Toutefois, soyons clair, aucun de ces moyens ne vous permettra de gagner une somme conséquente ou même d’amortir votre investissement. Pour cela, il n’y a qu’en passant par les maisons d’éditions bien installées que vous aurez la possibilité de générer de réels revenus.

Le livre électronique reste marginal même si promit à un avenir radieux
Au final, le support électronique pour le livre représente aujourd’hui quelques opportunités de niche mais dont le retour sur investissement reste complètement incertain. On nous promet des lendemains joyeux pour ceux qui sauront prendre le train dès aujourd’hui. Or, on nous tenait déjà le même discours il y a quelques années. Même si les progrès sont certains, le développement du livre électronique fait face a de multiples remparts. D’un point de vue technologique, il y a eu des avancées importantes, notamment en termes d’encres et d’écrans. Cependant, on est encore loin du format unique et d’un confort de lecture similaire à celui d’une publication papier. Idem en matière d’usages puisqu’on se borne a vouloir transposer les contenus papiers sur des supports numériques sans pour autant imaginer de nouvelles formes de contenus et de nouvelles façons d’envisager le livre en fonction des capacités et des usages que permettent les supports numériques et connectés. Les lecteurs sérieux de livres électroniques doivent souvent utiliser quatre ou cinq lecteurs différents pour avoir accès aux contenus, car tous les livres ne sont pas offerts dans tous les formats. Les livres électroniques coûtent habituellement aussi chers que leur version papier à leur lancement, ce qui fait rager bon nombre de lecteurs potentiels.

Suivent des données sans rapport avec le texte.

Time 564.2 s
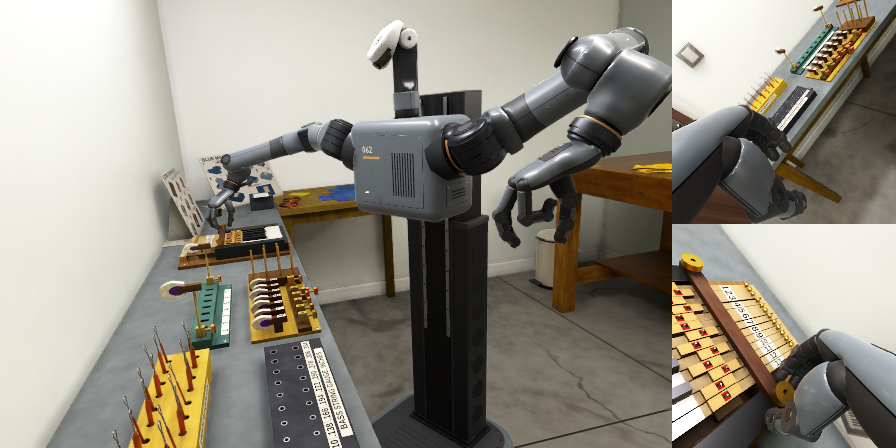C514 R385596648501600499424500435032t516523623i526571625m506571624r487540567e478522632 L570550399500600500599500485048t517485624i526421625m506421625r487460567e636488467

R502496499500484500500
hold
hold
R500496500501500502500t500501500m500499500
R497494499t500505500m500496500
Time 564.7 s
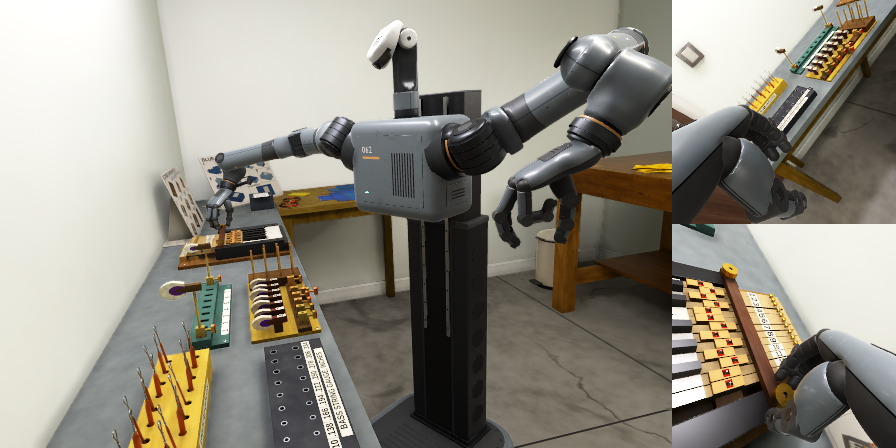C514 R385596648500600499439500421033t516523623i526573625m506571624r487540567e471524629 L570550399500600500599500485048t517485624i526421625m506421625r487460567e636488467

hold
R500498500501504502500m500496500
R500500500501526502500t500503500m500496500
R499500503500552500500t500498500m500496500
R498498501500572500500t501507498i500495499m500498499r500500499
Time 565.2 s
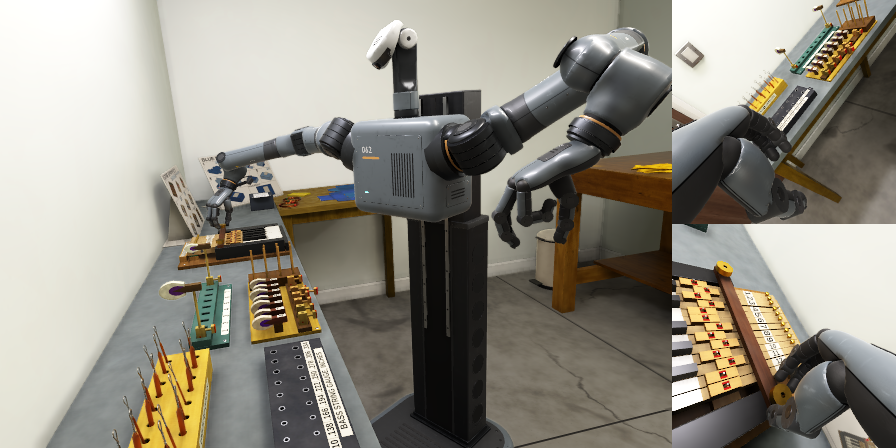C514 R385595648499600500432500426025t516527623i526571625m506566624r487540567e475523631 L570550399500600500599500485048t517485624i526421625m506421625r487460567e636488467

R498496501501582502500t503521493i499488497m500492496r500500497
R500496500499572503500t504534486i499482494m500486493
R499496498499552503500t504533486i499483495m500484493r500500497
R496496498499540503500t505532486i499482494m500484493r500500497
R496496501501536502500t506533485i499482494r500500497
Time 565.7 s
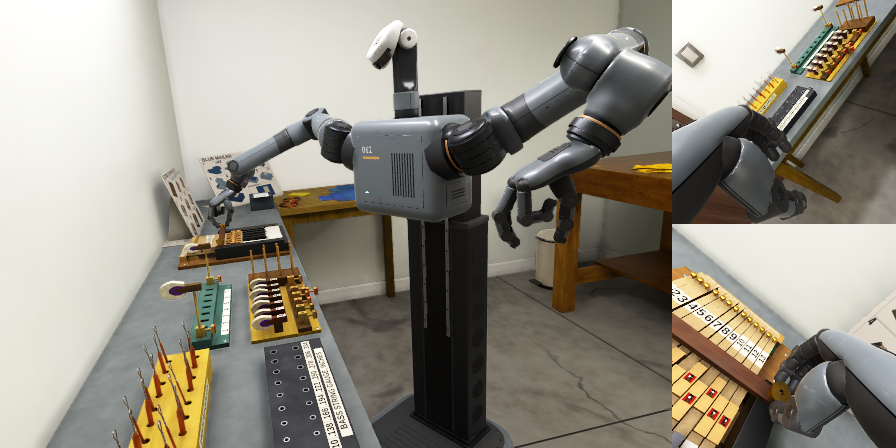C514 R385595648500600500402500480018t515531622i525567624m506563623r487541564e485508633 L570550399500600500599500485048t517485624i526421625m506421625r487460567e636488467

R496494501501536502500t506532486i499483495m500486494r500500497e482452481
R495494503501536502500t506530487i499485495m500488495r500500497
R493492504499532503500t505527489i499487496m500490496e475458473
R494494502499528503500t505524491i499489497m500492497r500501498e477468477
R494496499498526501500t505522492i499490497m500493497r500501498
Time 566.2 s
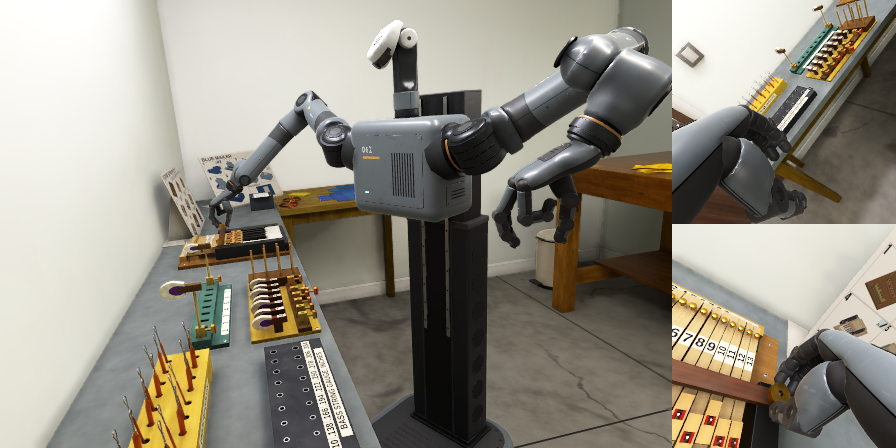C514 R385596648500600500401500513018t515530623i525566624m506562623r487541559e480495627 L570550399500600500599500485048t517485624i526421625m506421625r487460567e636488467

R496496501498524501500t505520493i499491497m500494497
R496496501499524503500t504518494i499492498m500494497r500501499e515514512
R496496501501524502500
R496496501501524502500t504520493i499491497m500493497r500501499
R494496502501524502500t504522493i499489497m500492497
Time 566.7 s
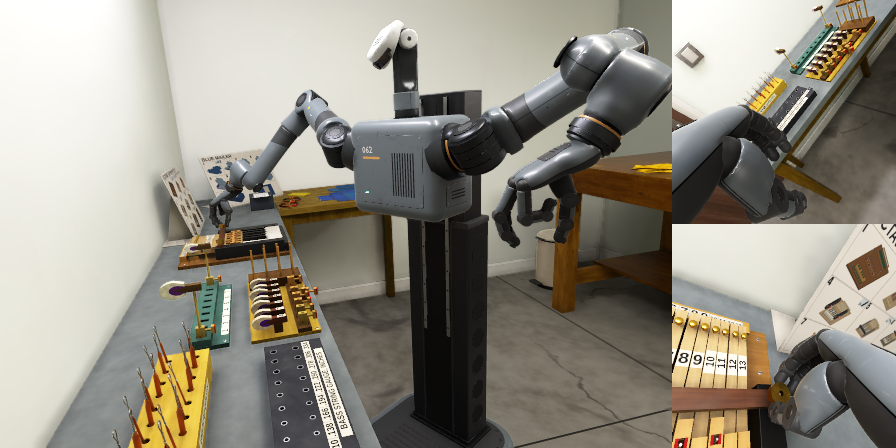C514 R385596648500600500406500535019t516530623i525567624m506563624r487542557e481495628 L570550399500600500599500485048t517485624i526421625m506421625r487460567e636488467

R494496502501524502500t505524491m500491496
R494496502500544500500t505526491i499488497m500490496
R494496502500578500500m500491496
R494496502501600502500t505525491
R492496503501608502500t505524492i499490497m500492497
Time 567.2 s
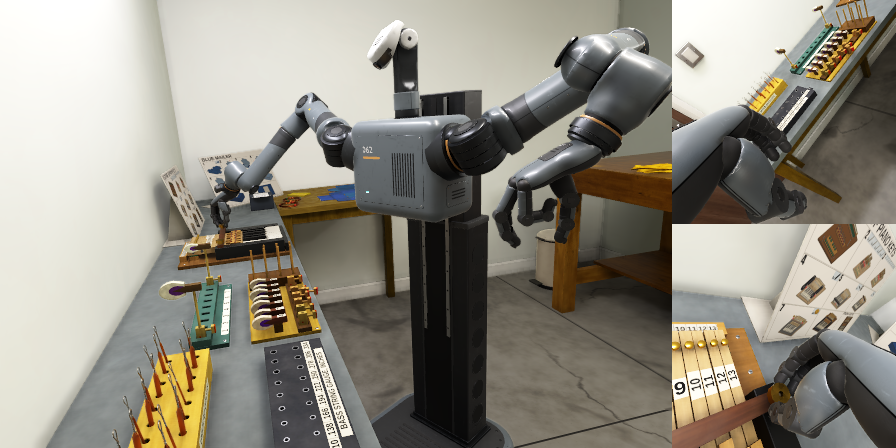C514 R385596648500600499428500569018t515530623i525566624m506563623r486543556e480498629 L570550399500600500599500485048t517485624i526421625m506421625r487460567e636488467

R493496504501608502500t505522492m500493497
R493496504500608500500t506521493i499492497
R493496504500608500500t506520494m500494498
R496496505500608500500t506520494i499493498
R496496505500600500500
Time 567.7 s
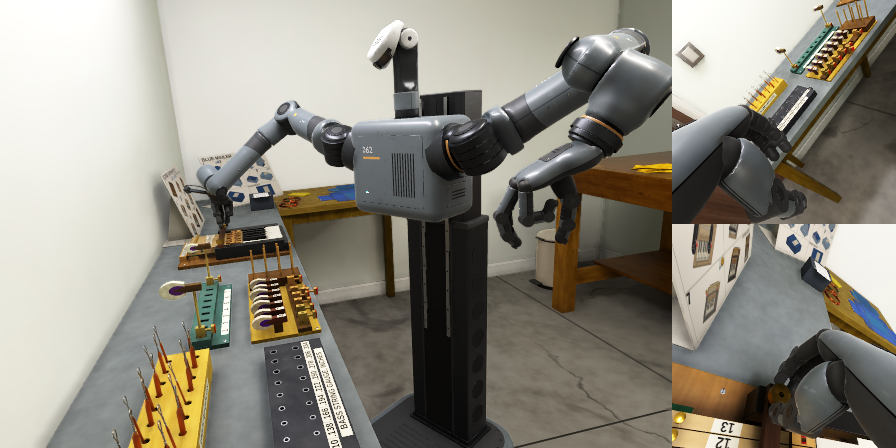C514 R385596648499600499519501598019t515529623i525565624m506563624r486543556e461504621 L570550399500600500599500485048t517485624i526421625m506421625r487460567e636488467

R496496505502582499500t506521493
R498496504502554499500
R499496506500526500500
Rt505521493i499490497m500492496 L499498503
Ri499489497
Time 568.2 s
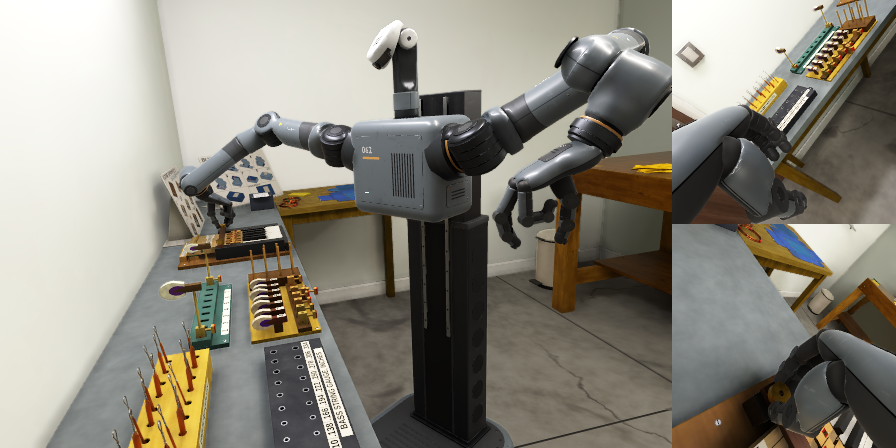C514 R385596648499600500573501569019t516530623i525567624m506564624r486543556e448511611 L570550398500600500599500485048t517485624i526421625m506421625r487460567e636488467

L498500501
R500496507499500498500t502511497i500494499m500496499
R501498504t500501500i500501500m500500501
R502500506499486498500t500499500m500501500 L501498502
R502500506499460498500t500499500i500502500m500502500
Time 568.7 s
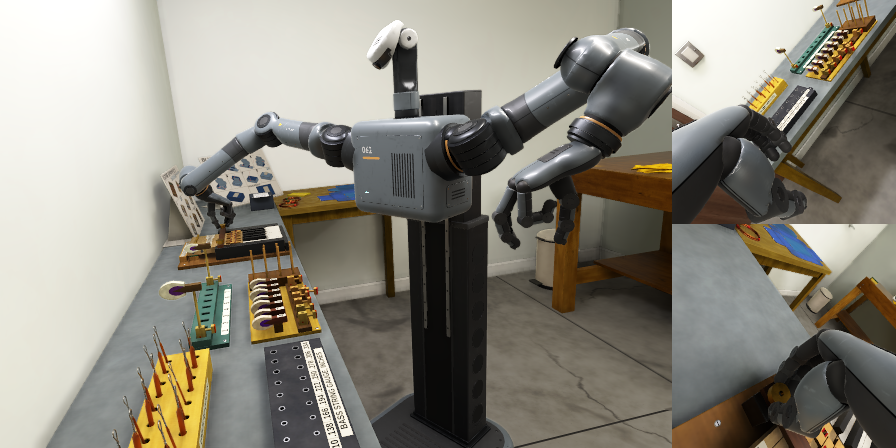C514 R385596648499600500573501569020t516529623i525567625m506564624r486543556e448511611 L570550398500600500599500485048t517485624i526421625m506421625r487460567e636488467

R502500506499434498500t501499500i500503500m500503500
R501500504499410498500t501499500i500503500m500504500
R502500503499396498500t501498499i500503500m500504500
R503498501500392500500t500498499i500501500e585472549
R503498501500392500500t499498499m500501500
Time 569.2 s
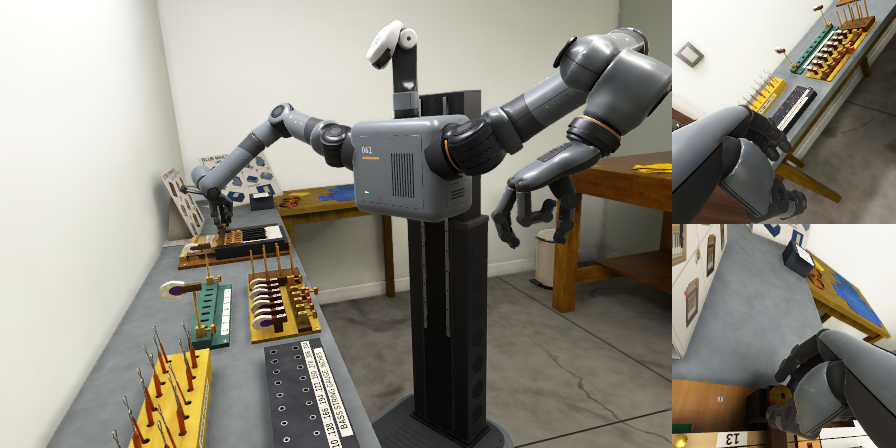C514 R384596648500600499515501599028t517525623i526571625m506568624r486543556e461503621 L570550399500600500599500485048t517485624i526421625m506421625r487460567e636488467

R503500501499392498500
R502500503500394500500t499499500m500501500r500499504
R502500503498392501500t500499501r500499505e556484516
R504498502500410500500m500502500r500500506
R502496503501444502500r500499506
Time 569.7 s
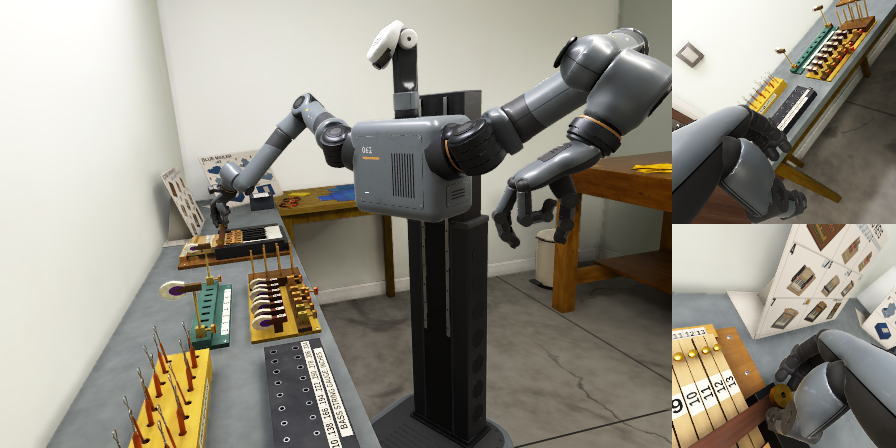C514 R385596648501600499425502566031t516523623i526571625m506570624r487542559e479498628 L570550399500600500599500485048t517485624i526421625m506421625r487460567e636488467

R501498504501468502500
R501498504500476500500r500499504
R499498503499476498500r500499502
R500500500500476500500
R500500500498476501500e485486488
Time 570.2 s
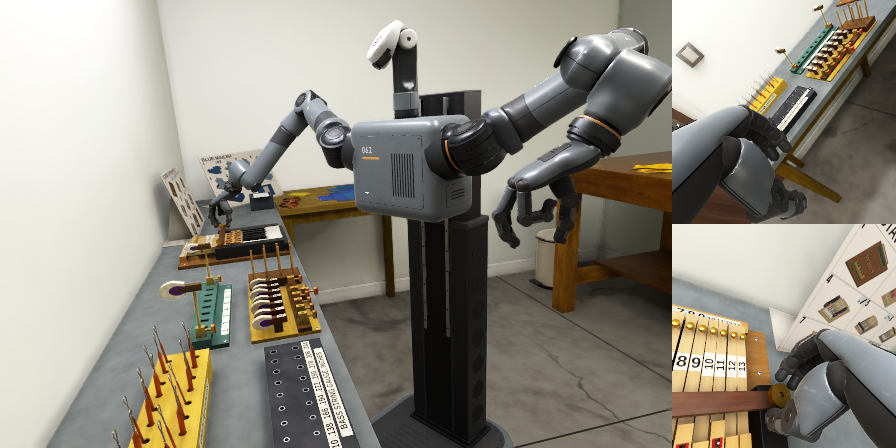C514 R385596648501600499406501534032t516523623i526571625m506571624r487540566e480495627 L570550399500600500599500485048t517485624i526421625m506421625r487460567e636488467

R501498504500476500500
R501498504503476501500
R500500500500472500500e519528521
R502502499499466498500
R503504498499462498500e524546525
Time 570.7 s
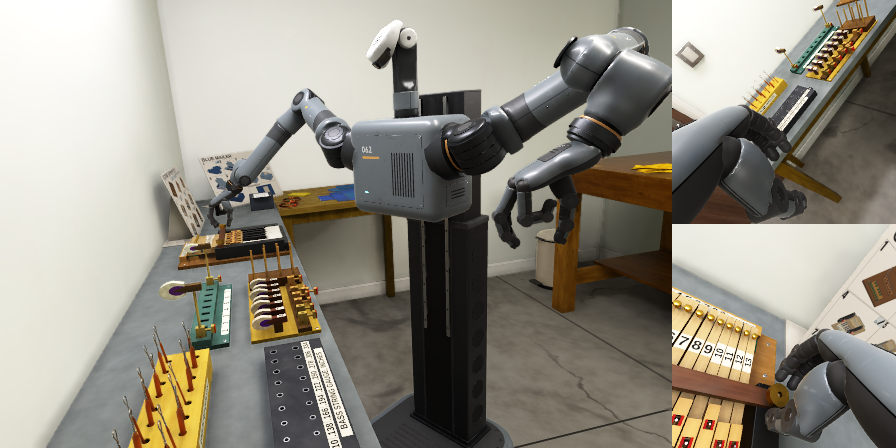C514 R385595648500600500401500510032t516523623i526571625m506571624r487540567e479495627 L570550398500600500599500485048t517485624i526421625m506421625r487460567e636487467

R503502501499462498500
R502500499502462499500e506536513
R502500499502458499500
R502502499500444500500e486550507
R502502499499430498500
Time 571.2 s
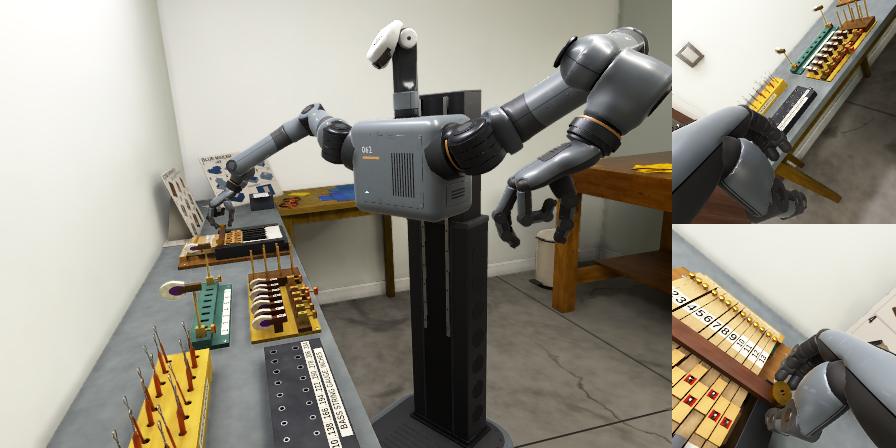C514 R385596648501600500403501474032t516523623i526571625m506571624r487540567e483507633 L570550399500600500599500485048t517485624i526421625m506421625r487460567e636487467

Pour l’auteur de livres électroniques, soyons clairs, la reconnaissance relève du parcours du combattant, et cela tout autant si ce n’est davantage qu’avec le schéma classique de l’édition papier. Le nombre d’auteurs de livres électroniques qui remportent un francs succès et qui vivent de leurs créations se compte sur les doigts de la main. Cependant, en multipliant les formats, les supports et les sources de diffusion, les auteurs peuvent espérer toucher un lectorat communautaire. En plus d’un certain talent pour l’écriture, il est donc nécessaire de devenir un expert en marketing online pour espérer tout au plus un succès d’estime.